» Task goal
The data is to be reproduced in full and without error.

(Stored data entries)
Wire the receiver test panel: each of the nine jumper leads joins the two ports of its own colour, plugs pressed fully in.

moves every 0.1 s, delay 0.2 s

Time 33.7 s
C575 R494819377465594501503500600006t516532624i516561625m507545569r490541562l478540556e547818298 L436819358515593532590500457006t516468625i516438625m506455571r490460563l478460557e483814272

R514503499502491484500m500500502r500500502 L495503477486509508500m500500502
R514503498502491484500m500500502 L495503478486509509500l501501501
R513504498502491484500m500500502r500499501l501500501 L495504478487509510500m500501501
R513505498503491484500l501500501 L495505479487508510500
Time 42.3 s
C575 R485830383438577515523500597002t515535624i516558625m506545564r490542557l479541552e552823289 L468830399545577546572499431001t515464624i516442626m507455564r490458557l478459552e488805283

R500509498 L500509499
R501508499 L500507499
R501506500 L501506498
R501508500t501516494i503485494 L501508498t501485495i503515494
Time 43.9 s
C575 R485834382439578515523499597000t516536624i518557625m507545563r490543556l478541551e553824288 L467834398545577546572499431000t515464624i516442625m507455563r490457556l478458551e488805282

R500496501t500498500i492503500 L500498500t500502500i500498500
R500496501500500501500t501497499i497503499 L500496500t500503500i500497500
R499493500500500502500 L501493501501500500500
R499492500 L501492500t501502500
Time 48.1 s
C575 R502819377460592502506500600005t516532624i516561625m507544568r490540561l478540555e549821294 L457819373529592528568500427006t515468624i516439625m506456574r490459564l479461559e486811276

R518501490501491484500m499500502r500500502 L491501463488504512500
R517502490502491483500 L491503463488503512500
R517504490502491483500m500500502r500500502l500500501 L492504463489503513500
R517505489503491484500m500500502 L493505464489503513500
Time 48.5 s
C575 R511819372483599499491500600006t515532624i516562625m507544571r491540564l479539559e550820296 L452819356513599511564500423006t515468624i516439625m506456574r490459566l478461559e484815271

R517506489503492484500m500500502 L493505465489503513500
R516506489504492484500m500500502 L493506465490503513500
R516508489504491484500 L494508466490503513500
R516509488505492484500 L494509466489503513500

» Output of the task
Wire the receiver test panel: each of the nine jumper leads joins the two ports of its own colour, plugs pressed fully in.

moves every 0.1 s, delay 0.2 s

Time 33.7 s
C575 R494819377465594501503500600006t516532624i516561625m507545569r490541562l478540556e547818298 L436819358515593532590500457006t516468625i516438625m506455571r490460563l478460557e483814272

R514503499502491484500m500500502r500500502 L495503477486509508500m500500502
R514503498502491484500m500500502 L495503478486509509500l501501501
R513504498502491484500m500500502r500499501l501500501 L495504478487509510500m500501501
R513505498503491484500l501500501 L495505479487508510500
Time 42.3 s
C575 R485830383438577515523500597002t515535624i516558625m506545564r490542557l479541552e552823289 L468830399545577546572499431001t515464624i516442626m507455564r490458557l478459552e488805283

R500509498 L500509499
R501508499 L500507499
R501506500 L501506498
R501508500t501516494i503485494 L501508498t501485495i503515494
Time 43.9 s
C575 R485834382439578515523499597000t516536624i518557625m507545563r490543556l478541551e553824288 L467834398545577546572499431000t515464624i516442625m507455563r490457556l478458551e488805282

R500496501t500498500i492503500 L500498500t500502500i500498500
R500496501500500501500t501497499i497503499 L500496500t500503500i500497500
R499493500500500502500 L501493501501500500500
R499492500 L501492500t501502500
Time 48.1 s
C575 R502819377460592502506500600005t516532624i516561625m507544568r490540561l478540555e549821294 L457819373529592528568500427006t515468624i516439625m506456574r490459564l479461559e486811276

R518501490501491484500m499500502r500500502 L491501463488504512500
R517502490502491483500 L491503463488503512500
R517504490502491483500m500500502r500500502l500500501 L492504463489503513500
R517505489503491484500m500500502 L493505464489503513500
Time 48.5 s
C575 R511819372483599499491500600006t515532624i516562625m507544571r491540564l479539559e550820296 L452819356513599511564500423006t515468624i516439625m506456574r490459566l478461559e484815271

R517506489503492484500m500500502 L493505465489503513500
R516506489504492484500m500500502 L493506465490503513500
R516508489504491484500 L494508466490503513500
R516509488505492484500 L494509466489503513500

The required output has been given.